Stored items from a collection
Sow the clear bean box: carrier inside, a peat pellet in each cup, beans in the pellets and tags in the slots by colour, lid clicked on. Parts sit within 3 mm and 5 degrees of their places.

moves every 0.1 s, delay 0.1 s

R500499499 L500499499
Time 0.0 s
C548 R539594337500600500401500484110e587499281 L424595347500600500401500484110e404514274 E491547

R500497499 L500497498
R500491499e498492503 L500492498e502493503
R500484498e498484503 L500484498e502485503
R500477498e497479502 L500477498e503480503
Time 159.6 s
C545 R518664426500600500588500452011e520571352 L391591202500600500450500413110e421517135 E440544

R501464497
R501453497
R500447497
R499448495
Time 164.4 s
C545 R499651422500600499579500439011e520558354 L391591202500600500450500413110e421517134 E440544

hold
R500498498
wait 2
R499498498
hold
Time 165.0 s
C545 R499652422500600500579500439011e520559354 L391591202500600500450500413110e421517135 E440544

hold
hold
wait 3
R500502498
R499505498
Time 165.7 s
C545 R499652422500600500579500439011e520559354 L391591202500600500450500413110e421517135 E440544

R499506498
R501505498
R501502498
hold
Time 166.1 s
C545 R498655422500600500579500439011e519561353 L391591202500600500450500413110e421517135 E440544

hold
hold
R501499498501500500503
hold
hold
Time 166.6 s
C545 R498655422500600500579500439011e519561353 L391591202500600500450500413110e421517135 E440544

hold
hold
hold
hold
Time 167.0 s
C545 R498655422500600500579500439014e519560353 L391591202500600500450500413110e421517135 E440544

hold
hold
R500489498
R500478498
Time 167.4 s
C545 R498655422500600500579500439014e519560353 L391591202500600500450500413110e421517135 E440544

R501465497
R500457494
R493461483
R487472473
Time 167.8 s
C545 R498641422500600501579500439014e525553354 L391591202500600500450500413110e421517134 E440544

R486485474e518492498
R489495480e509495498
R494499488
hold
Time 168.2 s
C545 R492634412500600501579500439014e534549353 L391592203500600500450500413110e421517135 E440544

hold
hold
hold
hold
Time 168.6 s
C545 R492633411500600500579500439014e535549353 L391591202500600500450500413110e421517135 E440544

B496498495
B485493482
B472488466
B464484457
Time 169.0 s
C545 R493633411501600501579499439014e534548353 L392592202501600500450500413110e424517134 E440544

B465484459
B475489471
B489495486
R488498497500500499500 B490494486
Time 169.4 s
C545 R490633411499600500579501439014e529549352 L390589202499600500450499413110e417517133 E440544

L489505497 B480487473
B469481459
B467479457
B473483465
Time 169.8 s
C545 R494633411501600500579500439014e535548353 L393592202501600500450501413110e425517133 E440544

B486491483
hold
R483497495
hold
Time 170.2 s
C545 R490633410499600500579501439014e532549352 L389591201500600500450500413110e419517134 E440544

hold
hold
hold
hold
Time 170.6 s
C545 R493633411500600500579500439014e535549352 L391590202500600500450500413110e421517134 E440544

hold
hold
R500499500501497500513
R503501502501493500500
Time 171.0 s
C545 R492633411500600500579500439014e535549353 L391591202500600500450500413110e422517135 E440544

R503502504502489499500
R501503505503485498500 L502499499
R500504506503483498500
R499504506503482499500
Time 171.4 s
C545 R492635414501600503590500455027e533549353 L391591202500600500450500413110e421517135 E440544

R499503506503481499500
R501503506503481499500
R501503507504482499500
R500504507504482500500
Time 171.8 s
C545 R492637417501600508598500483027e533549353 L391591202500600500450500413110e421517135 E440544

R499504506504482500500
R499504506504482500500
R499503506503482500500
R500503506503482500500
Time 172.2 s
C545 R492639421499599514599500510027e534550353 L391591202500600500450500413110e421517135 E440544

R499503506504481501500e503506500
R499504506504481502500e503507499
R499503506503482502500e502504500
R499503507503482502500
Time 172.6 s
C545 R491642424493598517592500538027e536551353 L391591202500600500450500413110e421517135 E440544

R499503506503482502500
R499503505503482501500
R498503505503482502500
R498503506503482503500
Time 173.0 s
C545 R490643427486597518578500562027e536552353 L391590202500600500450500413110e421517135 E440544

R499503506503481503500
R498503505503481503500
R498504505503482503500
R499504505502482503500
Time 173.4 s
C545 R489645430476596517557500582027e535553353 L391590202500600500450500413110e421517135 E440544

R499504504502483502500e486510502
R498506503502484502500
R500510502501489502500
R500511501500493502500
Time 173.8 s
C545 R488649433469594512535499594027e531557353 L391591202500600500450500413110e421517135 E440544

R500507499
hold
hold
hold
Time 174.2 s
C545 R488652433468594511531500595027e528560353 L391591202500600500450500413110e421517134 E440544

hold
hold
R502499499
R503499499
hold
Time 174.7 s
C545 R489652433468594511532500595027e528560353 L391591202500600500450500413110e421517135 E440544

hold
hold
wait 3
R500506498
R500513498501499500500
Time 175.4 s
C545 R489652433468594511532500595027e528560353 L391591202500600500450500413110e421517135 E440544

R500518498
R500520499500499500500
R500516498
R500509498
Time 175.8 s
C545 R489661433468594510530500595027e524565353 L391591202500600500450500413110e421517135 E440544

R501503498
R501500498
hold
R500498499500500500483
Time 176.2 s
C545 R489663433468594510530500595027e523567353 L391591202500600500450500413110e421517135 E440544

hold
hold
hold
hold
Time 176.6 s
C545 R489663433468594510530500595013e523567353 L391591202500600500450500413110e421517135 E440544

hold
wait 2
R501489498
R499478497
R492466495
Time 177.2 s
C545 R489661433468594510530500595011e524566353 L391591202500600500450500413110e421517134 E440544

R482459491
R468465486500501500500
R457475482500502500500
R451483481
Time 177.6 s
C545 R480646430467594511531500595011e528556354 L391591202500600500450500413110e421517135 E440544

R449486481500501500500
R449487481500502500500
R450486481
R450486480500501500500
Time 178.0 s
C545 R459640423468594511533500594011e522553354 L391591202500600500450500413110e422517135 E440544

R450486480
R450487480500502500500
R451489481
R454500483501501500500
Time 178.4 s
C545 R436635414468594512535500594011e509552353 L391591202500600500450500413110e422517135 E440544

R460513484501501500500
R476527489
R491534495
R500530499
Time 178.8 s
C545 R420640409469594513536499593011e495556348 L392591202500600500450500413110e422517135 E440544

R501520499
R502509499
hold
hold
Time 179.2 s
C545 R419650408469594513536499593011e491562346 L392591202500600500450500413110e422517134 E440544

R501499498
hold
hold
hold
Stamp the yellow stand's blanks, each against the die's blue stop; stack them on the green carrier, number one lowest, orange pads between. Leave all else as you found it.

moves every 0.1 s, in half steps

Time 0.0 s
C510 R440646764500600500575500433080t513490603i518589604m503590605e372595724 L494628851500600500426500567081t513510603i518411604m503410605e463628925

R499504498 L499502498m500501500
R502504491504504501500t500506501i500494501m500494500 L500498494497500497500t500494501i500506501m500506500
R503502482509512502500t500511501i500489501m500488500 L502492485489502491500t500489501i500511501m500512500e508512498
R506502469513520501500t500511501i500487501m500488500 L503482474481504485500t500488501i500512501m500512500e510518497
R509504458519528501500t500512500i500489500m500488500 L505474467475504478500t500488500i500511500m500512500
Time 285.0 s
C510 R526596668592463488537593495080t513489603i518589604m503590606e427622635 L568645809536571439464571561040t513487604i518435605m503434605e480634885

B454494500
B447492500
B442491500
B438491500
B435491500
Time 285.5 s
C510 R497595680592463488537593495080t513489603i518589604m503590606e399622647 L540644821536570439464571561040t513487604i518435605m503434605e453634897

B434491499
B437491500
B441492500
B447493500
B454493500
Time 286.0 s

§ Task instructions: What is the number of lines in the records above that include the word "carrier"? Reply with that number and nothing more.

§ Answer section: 2